Babà al Rum
ラム酒香るナポリ風ババ
ナポリが誇るイーストケーキをラムシロップにたっぷり浸したドルチェ。ポーランド由来の菓子がナポリで独自進化した。スポンジがシロップを吸いすぎるほど吸ってこそ本物。
この料理について
ナポリのビア・デイ・トリブナーリを歩くと、バールの店頭にシロップに浸かったキノコ型のババが並んでいます。立ったまま一個買って食べる——これがナポリにおけるババの本来の食べ方です。

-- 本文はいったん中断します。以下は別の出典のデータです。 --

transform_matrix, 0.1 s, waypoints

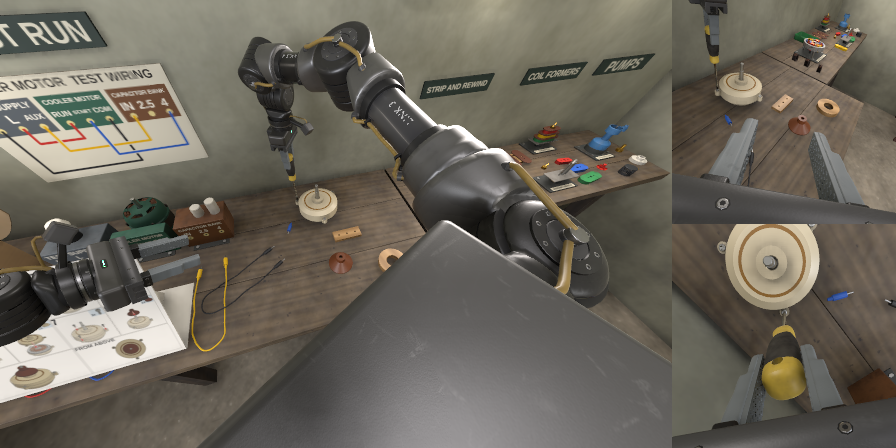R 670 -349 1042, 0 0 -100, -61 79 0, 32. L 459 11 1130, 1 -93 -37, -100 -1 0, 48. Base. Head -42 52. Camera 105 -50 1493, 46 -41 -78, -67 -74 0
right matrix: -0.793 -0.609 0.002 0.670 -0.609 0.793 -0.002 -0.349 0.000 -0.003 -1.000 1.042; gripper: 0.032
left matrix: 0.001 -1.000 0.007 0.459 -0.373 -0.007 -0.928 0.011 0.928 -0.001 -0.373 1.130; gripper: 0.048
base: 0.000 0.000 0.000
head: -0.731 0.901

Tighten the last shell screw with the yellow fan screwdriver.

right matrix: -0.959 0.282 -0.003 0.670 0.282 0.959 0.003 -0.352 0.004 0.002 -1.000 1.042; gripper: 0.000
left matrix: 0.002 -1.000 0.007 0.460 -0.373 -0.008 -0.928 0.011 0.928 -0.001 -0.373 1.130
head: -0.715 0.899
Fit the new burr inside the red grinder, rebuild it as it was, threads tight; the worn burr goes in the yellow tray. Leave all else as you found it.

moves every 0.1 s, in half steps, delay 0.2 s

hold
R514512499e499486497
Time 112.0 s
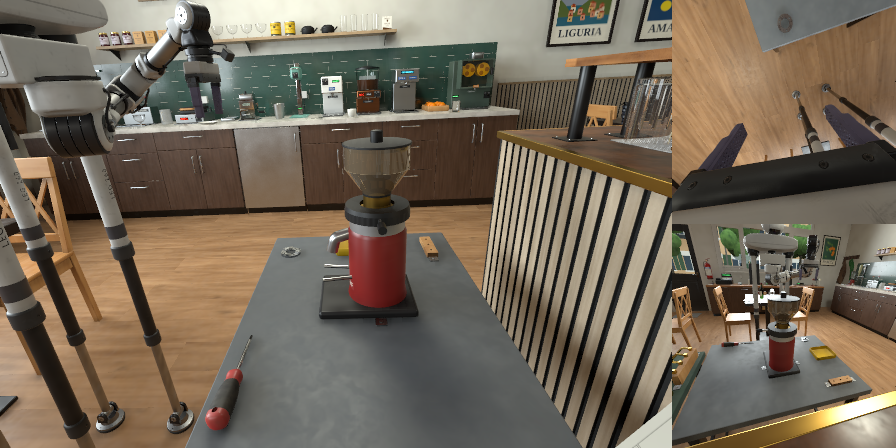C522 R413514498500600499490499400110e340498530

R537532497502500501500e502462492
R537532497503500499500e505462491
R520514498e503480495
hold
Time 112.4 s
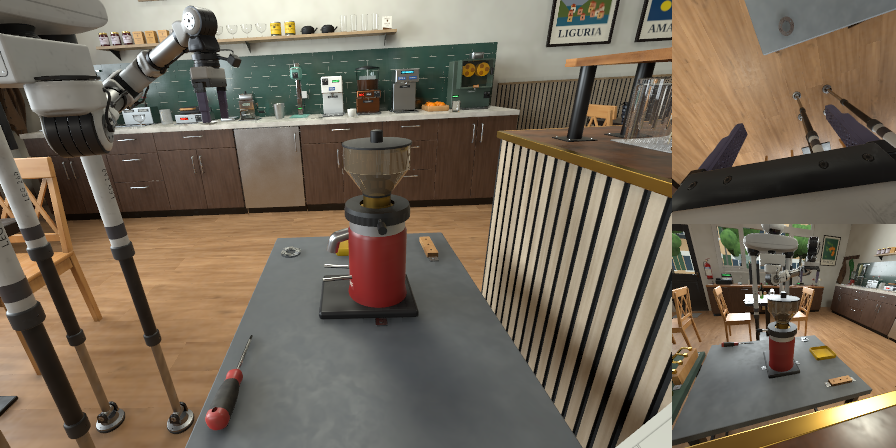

ポーランドのバブカ(baba)がフランス経由でナポリに伝わったのは18世紀とされており、ポーランド王スタニスワフ・レシチニスキがフランス亡命中に持ち込んだという説があります。しかしナポリはこの菓子を完全に独自のものにしました。ラムシロップの量・スポンジの弾力・ホイップクリームとの組み合わせは、ポーランドやフランスのそれとは別の料理です。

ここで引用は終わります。